10. Confidential Information and Non-Solicitation.

(a) The Executive shall hold in a fiduciary capacity for the benefit of the Company all secret or confidential information, knowledge or data relating to the REIT, the Operating Partnership, Maguire Services, Inc., a Maryland corporation, and their respective subsidiaries and affiliates (collectively, the “Maguire Group”), and each of their respective businesses, which shall have been obtained by the Executive during the Executive’s employment by the Company and which shall not be or become public knowledge (other than by acts by the Executive or representatives of the Executive in violation of this Agreement).
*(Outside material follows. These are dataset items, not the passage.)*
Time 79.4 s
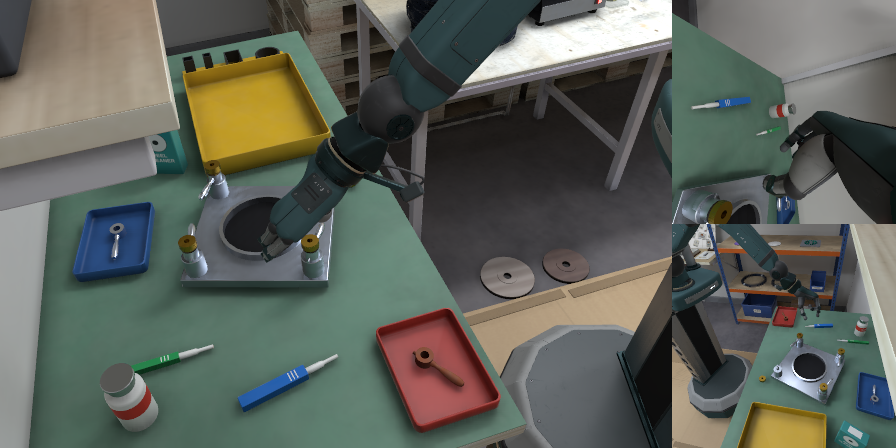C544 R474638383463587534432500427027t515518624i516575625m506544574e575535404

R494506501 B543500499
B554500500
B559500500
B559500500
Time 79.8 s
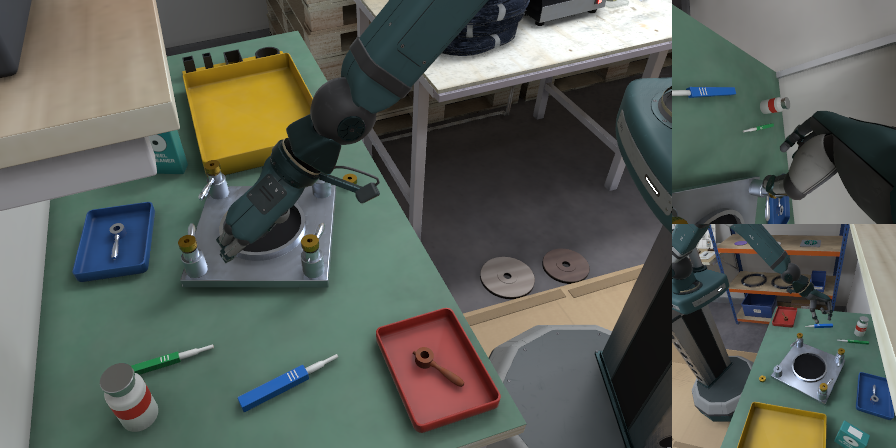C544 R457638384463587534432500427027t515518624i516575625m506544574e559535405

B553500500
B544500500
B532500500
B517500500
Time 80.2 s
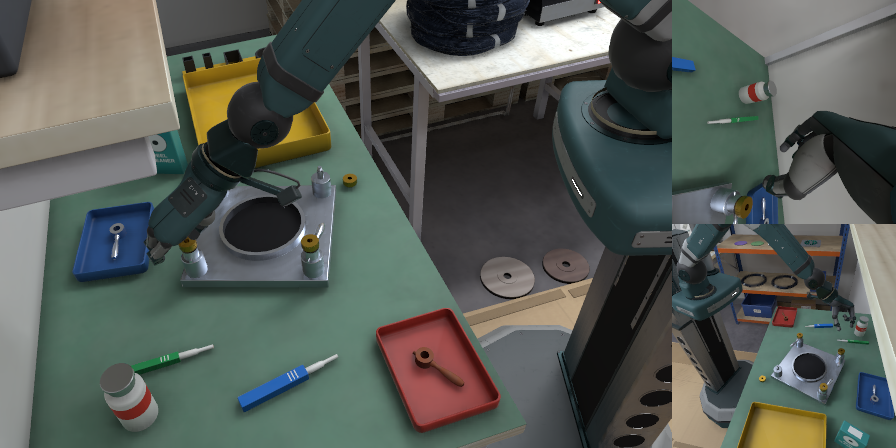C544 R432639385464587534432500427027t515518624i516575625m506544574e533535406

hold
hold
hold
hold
After termination of the Executive’s employment with the Company, the Executive shall not, without the prior written consent of the Company or as may otherwise be required by law or legal process, communicate or divulge any such information, knowledge or data, including but not limited to customer information and trade secrets of the Maguire Group, to anyone other than the Company and those designated by it; provided, that if the Executive receives actual notice that the Executive is or may be required by law or legal process to communicate or divulge any such information, knowledge or data, the Executive shall promptly so notify the Company; and provided, further, that the information, knowledge or data subject to this Section 10(a) shall not include information, knowledge or data which becomes available to the Executive following the Date of Termination from a source other than the Company (provided, that such source is not known by the Executive to be subject to another confidentiality agreement with, or other obligation of confidentiality or secrecy to, the Company).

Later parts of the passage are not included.